What Are Knowledge Graphs? A Practical Introduction

From Tables to Networks

Most software engineers are trained to think in tables. Relational databases, spreadsheets, ORMs — rows and columns are the default mental model for data. But the world doesn't organise itself into tables. Relationships between entities are often more important than the entities themselves.
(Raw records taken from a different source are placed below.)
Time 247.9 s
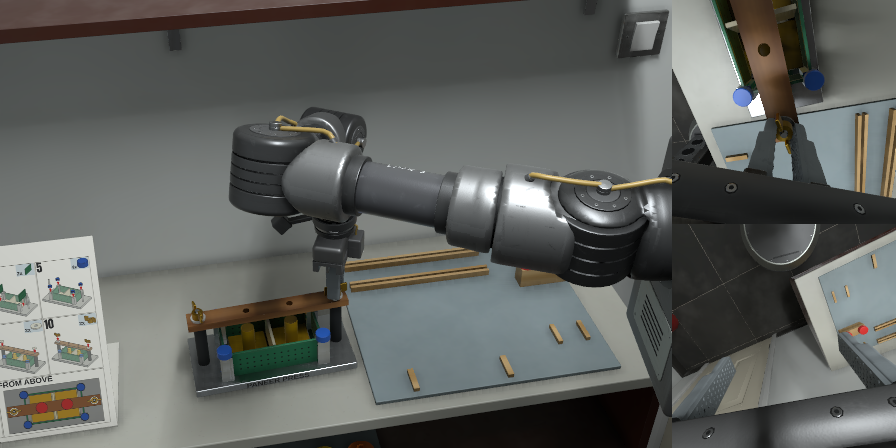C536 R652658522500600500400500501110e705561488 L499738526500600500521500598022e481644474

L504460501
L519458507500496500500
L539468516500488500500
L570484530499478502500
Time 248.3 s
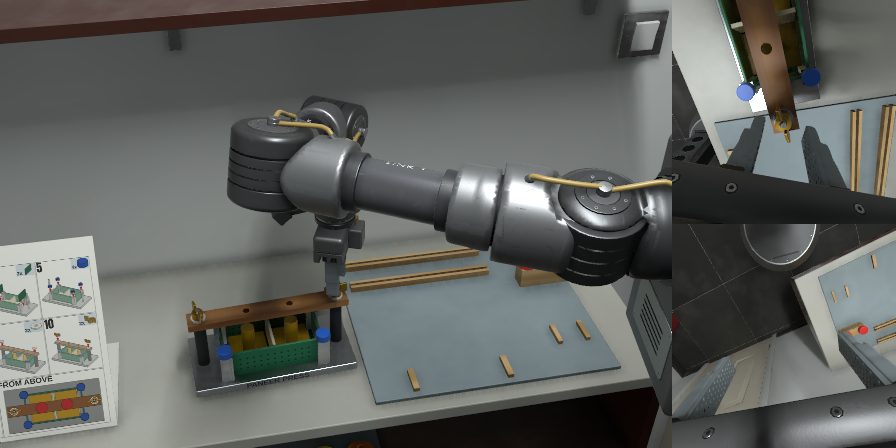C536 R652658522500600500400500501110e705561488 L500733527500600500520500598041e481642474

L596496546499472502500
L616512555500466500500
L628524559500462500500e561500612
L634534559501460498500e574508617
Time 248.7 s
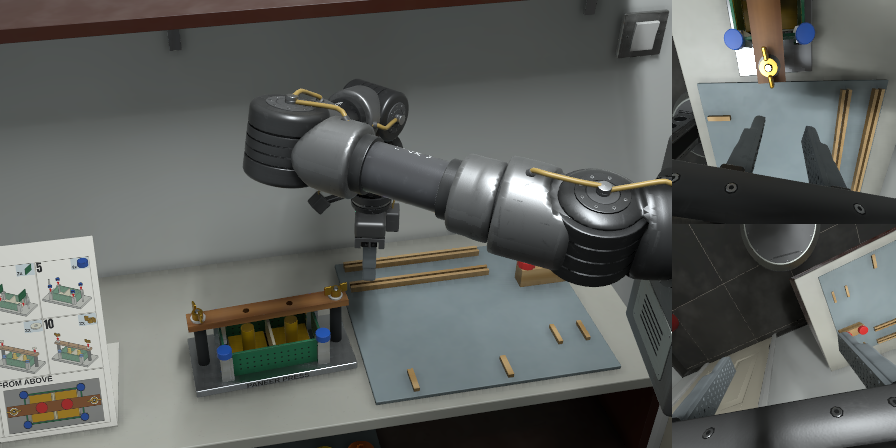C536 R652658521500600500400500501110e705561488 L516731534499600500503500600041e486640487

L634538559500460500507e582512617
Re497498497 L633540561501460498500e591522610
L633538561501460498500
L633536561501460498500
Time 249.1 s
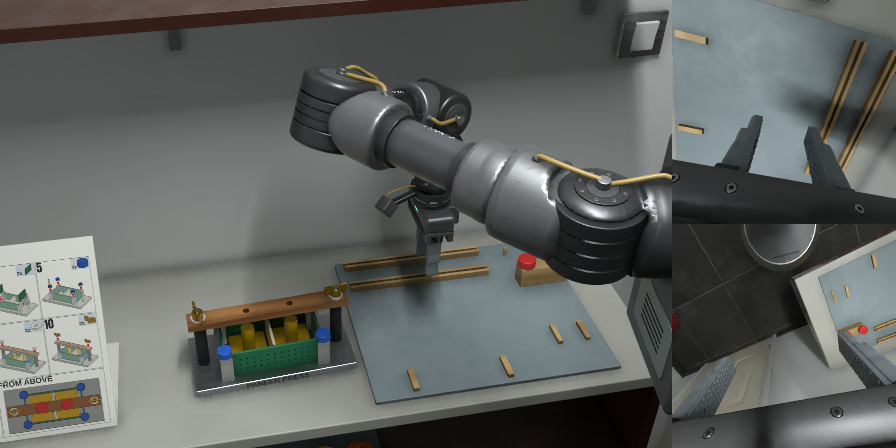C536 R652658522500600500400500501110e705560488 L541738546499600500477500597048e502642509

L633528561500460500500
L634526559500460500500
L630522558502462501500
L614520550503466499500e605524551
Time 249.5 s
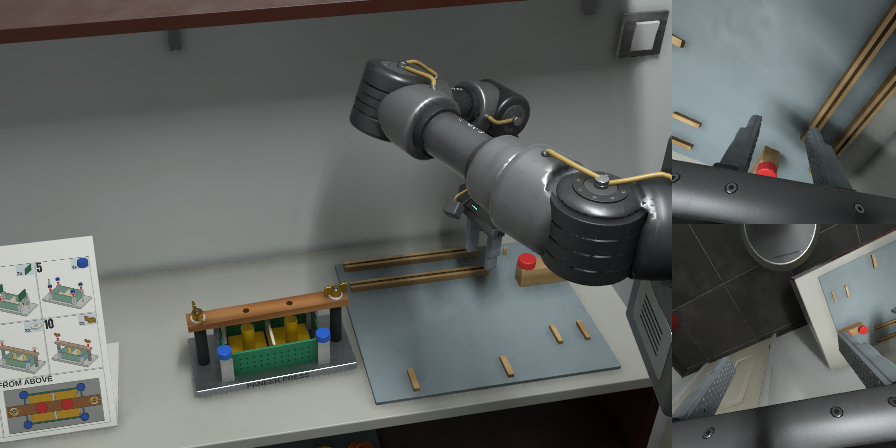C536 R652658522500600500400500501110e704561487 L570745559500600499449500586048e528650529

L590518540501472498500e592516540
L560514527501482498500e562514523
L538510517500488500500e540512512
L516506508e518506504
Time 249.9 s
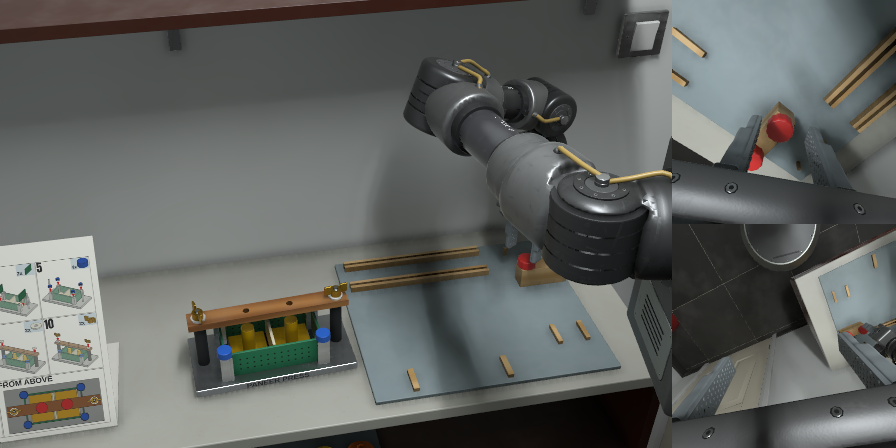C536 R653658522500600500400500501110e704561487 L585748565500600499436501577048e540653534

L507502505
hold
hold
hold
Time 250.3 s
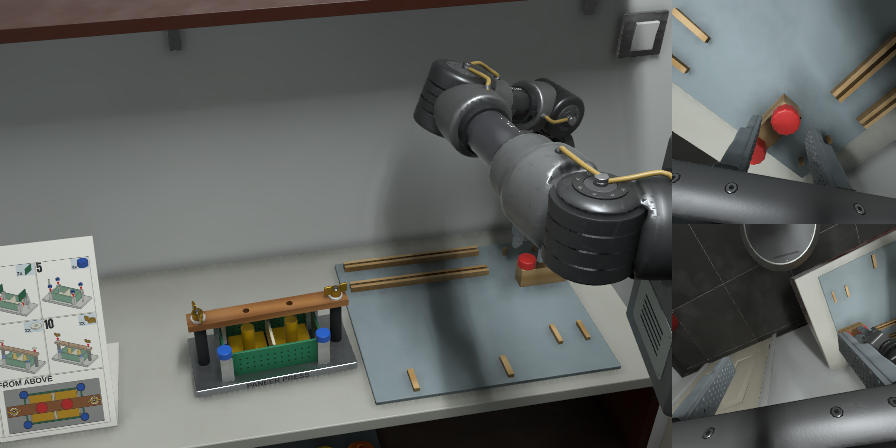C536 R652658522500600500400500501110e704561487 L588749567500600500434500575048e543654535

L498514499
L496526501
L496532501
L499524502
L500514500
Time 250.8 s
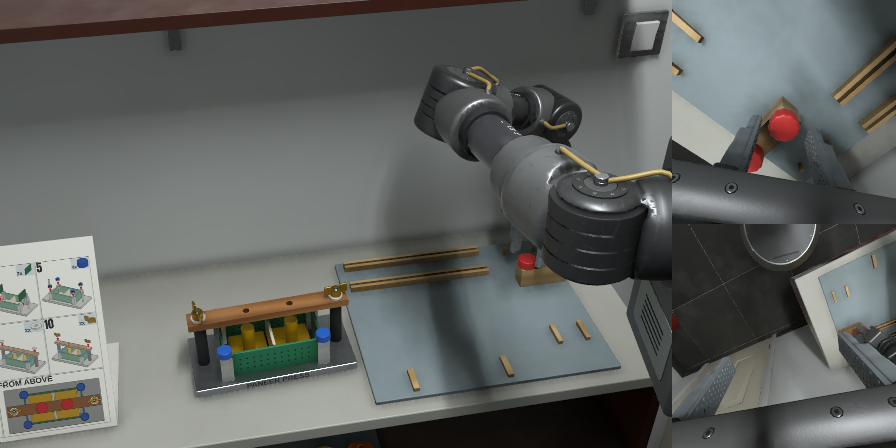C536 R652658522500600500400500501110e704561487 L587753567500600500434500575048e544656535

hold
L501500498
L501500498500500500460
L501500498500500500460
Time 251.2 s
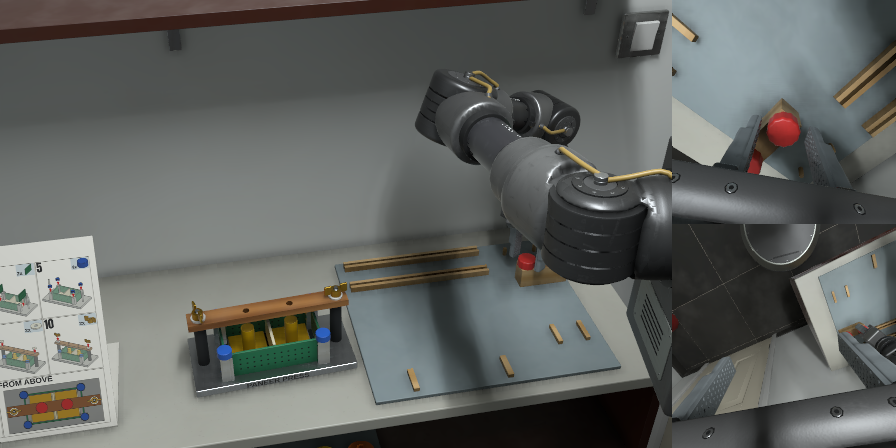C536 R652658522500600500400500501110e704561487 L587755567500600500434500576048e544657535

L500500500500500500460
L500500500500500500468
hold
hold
A knowledge graph is a data structure that puts relationships first. Instead of a users table and a purchases table joined by a foreign key, a knowledge graph represents everything as interconnected nodes and edges.

Core Concepts

Nodes (Vertices)

Nodes represent entities — people, places, concepts, events. Each node has a unique identifier and can carry properties:

Node: Paris
  type: City
  population: 2.1M
  country: France

Edges (Relationships)

Edges represent connections between nodes. In a property graph, edges are directional and can carry their own properties:

(Paris) -[capital_of]-> (France)
  established: 508 AD

Labels and Types

Nodes and edges are typed. This is what separates a knowledge graph from a generic graph database:

Node labels: City, Company, Person, Technology
Edge types: capital_of, employs, developed_by, depends_on

RDF vs Property Graphs

Two dominant models exist:

RDF (Resource Description Framework)

The semantic web standard. Everything is a triple: subject → predicate → object.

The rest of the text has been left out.